Birds In Winter: Surviving The Most Challenging Season
by Roger Pasquier
Hosted by HLFM director Pierce Rafferty
This recorded illustrated talk from August 28, 2022 highlights why we should think about birds in winter during August. Here on Fishers Island and throughout the Northern Hemisphere many birds are already preparing for the most challenging season of the year.
Roger Pasquier discusses the ecological and behavioral adaptations birds have evolved to survive winter, which affects not only the birds that remain in regions where it becomes cold, but also the migrants that go far to avoid the effects of cold, as well as the resident species with which they share habitat at their destinations. Winter, in fact, affects birds’ lives all through the year. In late summer, you can already see some birds begin storing food to retrieve months later and others forming the social groups in which they will remain until spring.
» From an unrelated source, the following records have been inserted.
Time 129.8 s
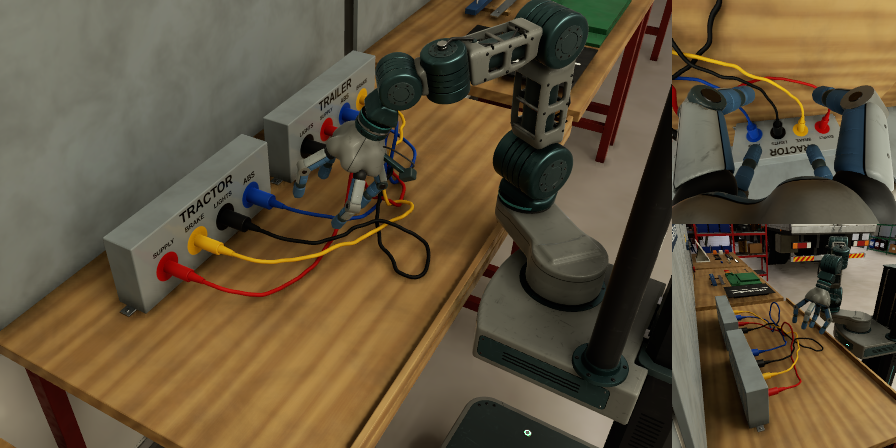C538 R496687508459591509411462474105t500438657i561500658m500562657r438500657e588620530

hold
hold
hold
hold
Winter also has distinctive conservation challenges. Many birds winter in latitudes and habitats occupied more densely by people, reducing the available natural habitat and exposing them to pollutants, invasive species, and hunting pressures they do not encounter the rest of the year. Finally, global warming is altering the nature of winter itself, shortening the season, changing or eliminating some vital winter habitats, shifting food sources, and throwing off the sense of timing that triggers birds to arrive at both their breeding and winter destinations at the optimal moment.
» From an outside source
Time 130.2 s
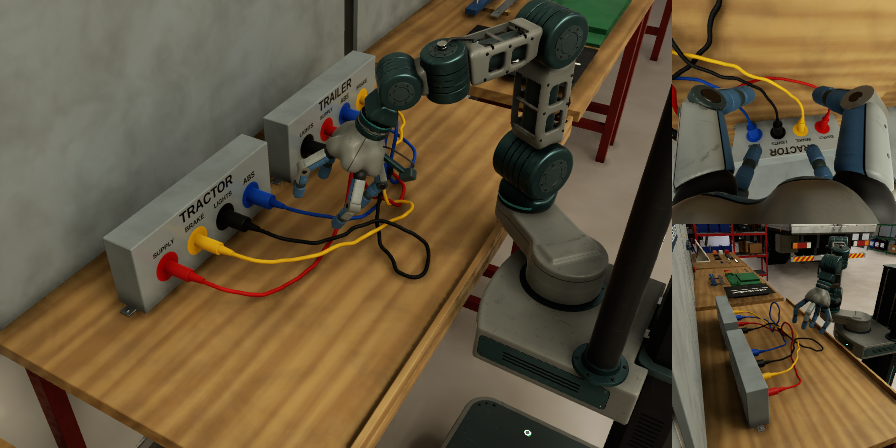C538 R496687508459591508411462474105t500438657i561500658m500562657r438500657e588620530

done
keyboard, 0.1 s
Roger Pasquier has enjoyed visiting Fishers Island to see birds and friends since the 1970s. He is an associate in the Department of Ornithology at the American Museum of Natural History in New York City. His career has been in ornithology and conservation at the American Museum, the Smithsonian Institution, World Wildlife Fund-U.S., Environmental Defense Fund, and the National Audubon Society. He is the author of several books on birds and art history, including Birds in Winter: Surviving the Most Challenging Season (Princeton University Press, 2019).